Isaeus's website can be found here

PianoPlaybook: An iOS Piano App
        PianoPlaybook stemmed from my lamentations as a pianist creating my own music: I would often "freestyle" a 10-30 second sequence that sounded great, but I would forget exactly what I played when I subsequently tried to recreate the notes as sheet music. Frustrated with my inability to leave an indelible mark on our shared canvas of reality, I created PianoPlaybook to shield my nascent acoustic creations from time's cold, inexorable march. The iOS app displays a virtual piano keyboard to users and tracks the pitch and duration of any notes; if users enjoy what they play, they can store a virtual record. Users can later load these saved record to listen to the song again or send it to their friends. However, the app's hallmark feature empowers users to edit the notes within these records. For example, if I play a 3 minute song perfectly except for one wrong note, I can load the song and set that note to the desired pitch. I completed all these "basic" features and have spent the last 9 months adding signal processing and NLP models to translate between audio signals and sheet music. While my models accurately translate easy piano songs, they cannot yet translate difficult pieces. I also began remaking the app in Flutter so I can deploy to web, iOS and Android from a single codebase. I have stopped all work on PianoPlaybook as I focus on Isaeus; however, I hope to work on the app more in the future.

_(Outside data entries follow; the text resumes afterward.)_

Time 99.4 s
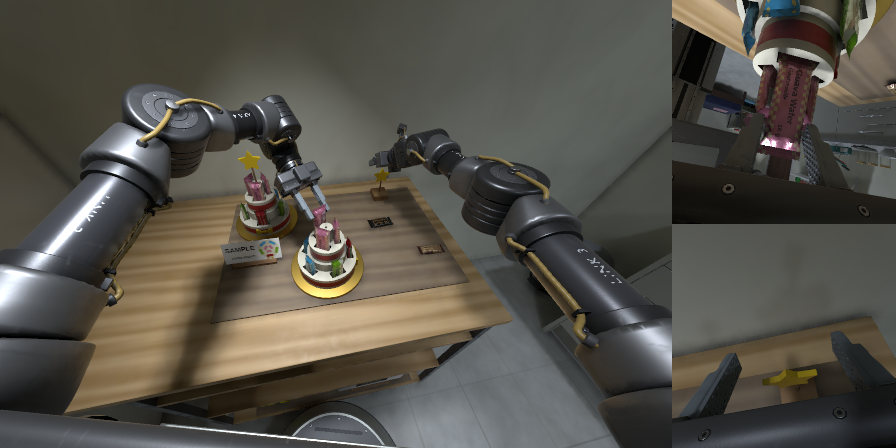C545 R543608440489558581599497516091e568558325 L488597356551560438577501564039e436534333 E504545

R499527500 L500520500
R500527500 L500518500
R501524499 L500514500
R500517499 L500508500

A Voting Analytics and Visualization Web App
        I planned to launch a machine learning-powered web application that displays a map of Pennsylvania and lets users click on counties to obtain detailed voting analytics and predictions for each county. I developed a non-parametric, Gaussian Process Regression ("GPR") model that employs Bayesian learning to predict voting outcomes. I utilized GPR instead of normal, linear regression because my training data sets were relatively small and I wanted a confidence measure in addition to a prediction: GPR excels in both cases. While I finished creating the GPR models—they predicted past elections with great accuracy—I have abandoned work on the frontend UI as I transition my efforts to Isaeus.
Smaller Projects
        In addition to Isaeus and my other two larger projects mentioned above, I have also worked on smaller projects not large enough to warrant their own section. I viewed these projects as learning experiences and used them to acquaint myself with disparate areas of machine learning, especially fields outside of my NLP specialty. Typically not requiring more than 20 hours of total work, they lacked UIs and focused solely on implementing various machine learning models. Because I did not create UIs or fully optimize these projects, I completed them all, giving me experience in many of machine learning's most prominent fields. I implemented all projects in Python, using R for exploratory data analysis.
• Designed and implemented a convolutional neural network ("CNN") that classifies images of clothing: e.g., "This is a pair of pants, this is    a shirt, etc." I chose clothing because of the free Fashion-MNIST dataset that contains tens of thousands of labeled grayscale images.
• Created a support vector machine-based text classifier. The classifier can accurately predict a book's genre based on several sentences of     text. I also extended an external captioning library to train a model to caption simple images.
• Built an unsupervised k-means clustering model that could group songs by genre. The training data lacked labels so the model did not label the genre, but testing showed that the model grouped songs of the same genre together.
• Constructed a recurrent neural network—specifically a Long Short-Term Memory model— to power a rudimentary chatbot. Currently working on improving this to use for Isaeus's website.
• Developed a simple facial recognition app powered by a convolutional neural network. After training on a large test set, the app was able to identify my face in various lighting conditions.